En effet, l’APC de Seddouk à répondu favorablement et aussitôt à la demande des notables à ce sujet en dépêchant une niveleuse qui nettoie les pistes, et ce pour permettre l’accès facile aux champs par des moyens carrossables et autres et par ricochet l’engrangement dans de bonnes conditions des productions. Même la nature a été de la partie en gratifiant ces jours-ci les agriculteurs d’un soleil automnal qui fait sécher le sol devenu glissant après les dernières pluies qui ne s’étaient pas arrêtées depuis l’Aïd. « Pourvu que ce soleil dure jusqu’à la fin de la campagne », dira un fellah. Les agriculteurs en ce qui les concerne, ont terminé le travail qu’il faut par le nettoiement des broussailles tout autour des arbres ce qui permettrait de ramasser le produit sans avoir des blessures aux membres. Une animation fébrile s’était installée dans les champs avec des échos de coup de hache et autres qu’on entend de très loin. Si l’on s’en tient à cela, des brasiers géants dégageant des fumées blanches qui colonisent l’air comme des nuages cotonneux sont visibles aussi de très loin.
Dans le village, ces travaux créaient une certaine concurrence entre les citoyens ou chacun cherche à imiter le voisin ou à le dépasser dans les travaux bien faits.
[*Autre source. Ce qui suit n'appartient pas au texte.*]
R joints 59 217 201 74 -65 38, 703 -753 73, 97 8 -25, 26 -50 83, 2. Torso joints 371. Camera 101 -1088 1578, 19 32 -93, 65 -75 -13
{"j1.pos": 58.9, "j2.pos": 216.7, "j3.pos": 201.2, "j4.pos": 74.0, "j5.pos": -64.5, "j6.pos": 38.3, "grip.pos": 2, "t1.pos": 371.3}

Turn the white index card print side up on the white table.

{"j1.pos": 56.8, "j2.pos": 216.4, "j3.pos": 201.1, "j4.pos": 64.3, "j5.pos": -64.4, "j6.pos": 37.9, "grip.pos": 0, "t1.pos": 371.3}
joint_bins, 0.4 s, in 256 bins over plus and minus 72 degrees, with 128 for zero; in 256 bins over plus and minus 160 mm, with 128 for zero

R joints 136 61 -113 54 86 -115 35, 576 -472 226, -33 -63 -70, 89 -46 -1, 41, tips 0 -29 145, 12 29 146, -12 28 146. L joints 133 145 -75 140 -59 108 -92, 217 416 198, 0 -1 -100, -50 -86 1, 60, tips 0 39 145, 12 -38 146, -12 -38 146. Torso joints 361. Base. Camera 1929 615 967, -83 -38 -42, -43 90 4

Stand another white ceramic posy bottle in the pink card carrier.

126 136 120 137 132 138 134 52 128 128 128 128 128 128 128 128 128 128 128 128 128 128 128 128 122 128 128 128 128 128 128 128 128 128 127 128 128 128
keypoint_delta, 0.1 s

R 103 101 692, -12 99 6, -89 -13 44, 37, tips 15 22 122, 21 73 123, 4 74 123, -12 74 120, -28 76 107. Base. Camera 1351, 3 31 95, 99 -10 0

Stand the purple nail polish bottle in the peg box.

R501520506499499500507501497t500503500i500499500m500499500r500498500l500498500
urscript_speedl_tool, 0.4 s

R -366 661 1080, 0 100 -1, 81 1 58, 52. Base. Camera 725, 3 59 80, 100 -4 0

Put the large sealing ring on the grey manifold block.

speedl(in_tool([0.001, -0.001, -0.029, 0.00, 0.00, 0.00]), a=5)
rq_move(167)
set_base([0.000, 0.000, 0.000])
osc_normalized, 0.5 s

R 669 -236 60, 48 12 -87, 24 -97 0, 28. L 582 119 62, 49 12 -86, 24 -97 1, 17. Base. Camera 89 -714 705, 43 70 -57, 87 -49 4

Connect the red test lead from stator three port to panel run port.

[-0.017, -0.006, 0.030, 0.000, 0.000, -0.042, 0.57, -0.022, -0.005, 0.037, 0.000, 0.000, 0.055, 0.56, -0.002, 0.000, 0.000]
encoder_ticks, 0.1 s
Ceux qui ne peuvent se permettre de mener les travaux par eux-mêmes comme les personnes âgées ou malades engagent des ouvriers pour le faire. Le moins que l’on puisse dire que cette campagne qui s’annonce prometteuse ne fera que des heureux parmi les fellahs lesquels attendent impatiemment la date butoir pour son lancement. Il faut dire aussi qu’en matière d’huile d’olive, rares sont ceux qui ont encore de quoi terminer l’année avec les piètres productions des deux dernières années. Les huileries, concernées par cette campagne d’après les fellahs, ne sont pas en reste, leurs exploitations sont fin prêtes pour recevoir les productions. Les cours bien nettoyées, les équipements mis au point par des entretiens et des essais relatifs son terminés.
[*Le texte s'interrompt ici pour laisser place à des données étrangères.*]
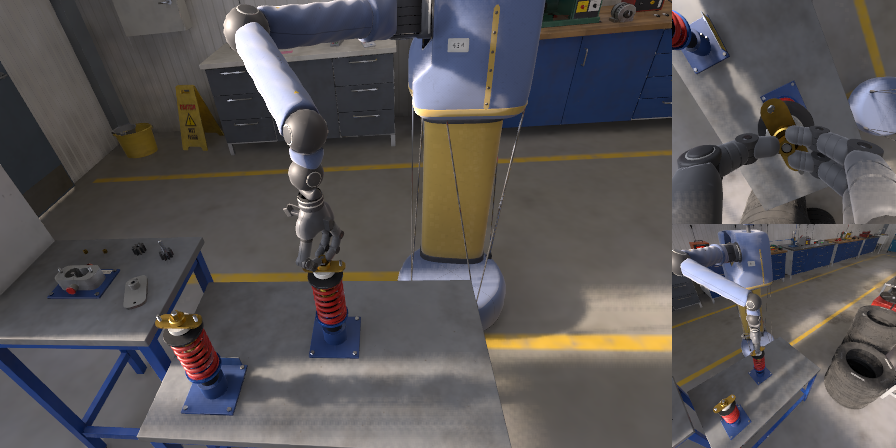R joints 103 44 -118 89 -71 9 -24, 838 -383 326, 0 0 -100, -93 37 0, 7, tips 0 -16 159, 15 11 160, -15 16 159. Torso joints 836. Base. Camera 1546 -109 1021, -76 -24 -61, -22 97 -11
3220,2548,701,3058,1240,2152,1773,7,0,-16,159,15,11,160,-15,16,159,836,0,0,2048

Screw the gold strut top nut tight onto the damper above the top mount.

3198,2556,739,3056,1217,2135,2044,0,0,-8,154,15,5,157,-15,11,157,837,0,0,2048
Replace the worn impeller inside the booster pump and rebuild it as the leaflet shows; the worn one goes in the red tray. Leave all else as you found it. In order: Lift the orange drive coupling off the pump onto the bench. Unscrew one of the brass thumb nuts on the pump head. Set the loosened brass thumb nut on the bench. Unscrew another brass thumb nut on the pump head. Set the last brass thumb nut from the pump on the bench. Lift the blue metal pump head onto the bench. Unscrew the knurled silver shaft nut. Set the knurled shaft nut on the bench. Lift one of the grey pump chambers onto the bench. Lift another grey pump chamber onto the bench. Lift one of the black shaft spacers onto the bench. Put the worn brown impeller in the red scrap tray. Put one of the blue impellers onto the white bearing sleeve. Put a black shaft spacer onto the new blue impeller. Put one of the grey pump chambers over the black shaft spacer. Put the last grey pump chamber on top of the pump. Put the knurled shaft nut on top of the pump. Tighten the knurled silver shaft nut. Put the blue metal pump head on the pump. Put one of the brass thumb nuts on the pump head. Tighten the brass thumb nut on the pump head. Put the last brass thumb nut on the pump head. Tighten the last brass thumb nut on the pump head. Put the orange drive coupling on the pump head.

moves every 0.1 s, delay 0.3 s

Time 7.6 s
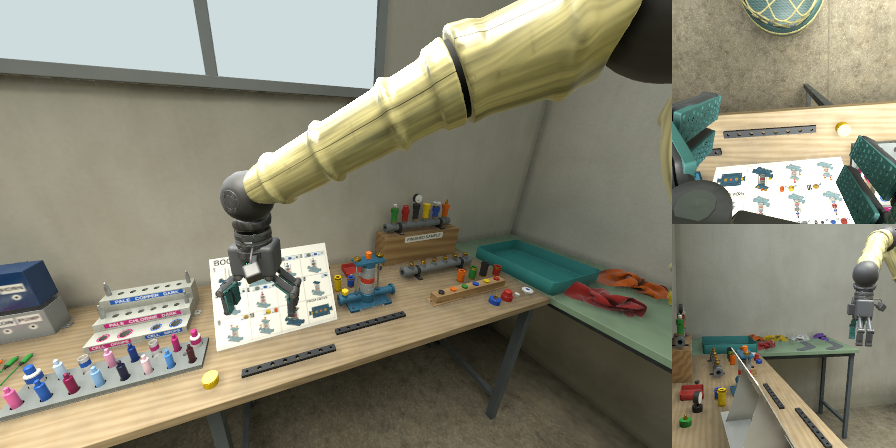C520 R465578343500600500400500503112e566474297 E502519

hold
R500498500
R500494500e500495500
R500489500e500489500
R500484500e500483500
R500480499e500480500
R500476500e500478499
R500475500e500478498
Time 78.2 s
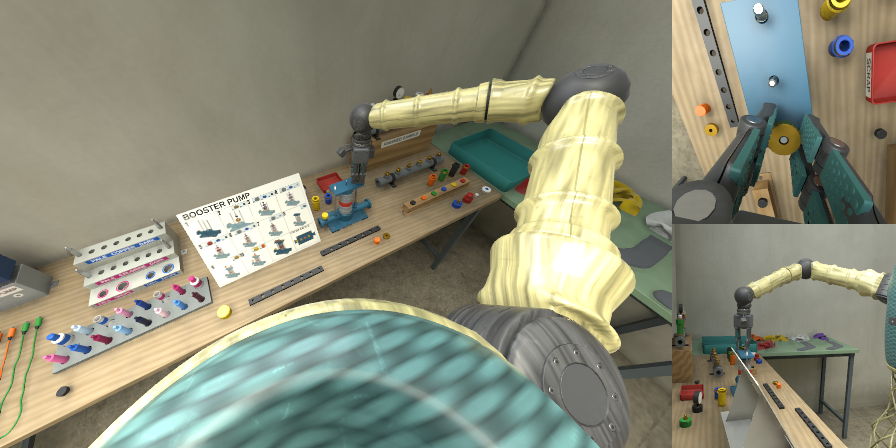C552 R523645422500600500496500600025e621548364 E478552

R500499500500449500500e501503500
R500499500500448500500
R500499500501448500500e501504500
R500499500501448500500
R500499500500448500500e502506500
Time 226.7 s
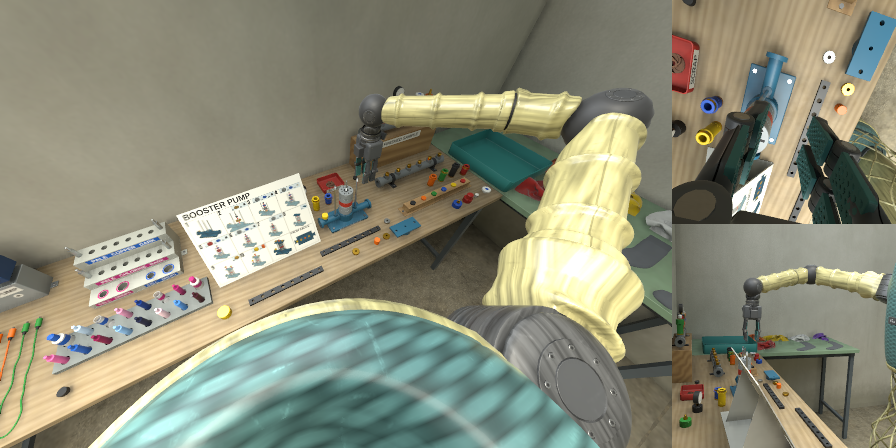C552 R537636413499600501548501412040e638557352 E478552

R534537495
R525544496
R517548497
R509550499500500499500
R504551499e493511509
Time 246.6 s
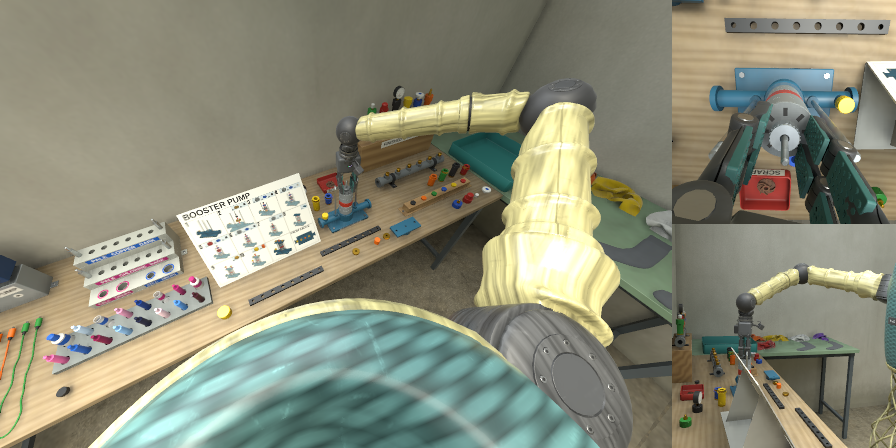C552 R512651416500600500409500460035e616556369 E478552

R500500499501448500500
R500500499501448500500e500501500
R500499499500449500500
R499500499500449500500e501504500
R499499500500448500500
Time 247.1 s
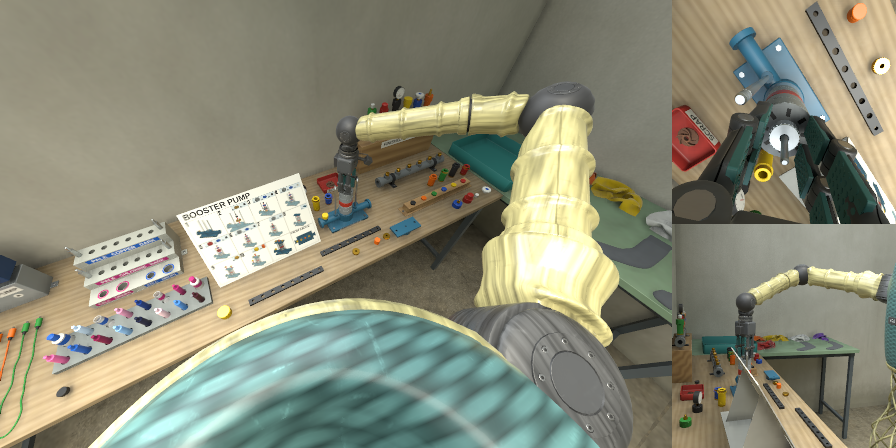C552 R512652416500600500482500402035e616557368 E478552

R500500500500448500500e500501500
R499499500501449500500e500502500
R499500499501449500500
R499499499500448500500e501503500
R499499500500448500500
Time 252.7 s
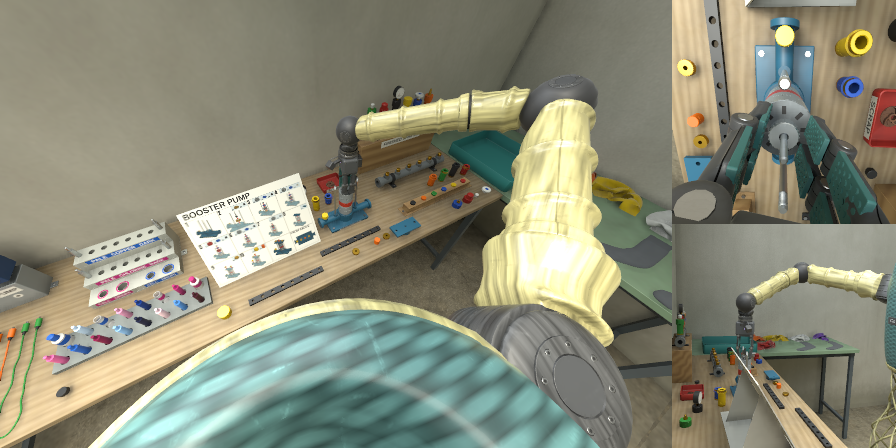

Les gérants n’attendent que le jour « J » pour mettre en branle les machines. Dans tout cela, les gens de la ville, notamment les consommateurs de ce précieux liquide prêtent toute ouïe à des spéculations qui vont bon train sur la baisse des prix de l’huile d’olive basant leurs analyses sur une surproduction qui casserait les prix.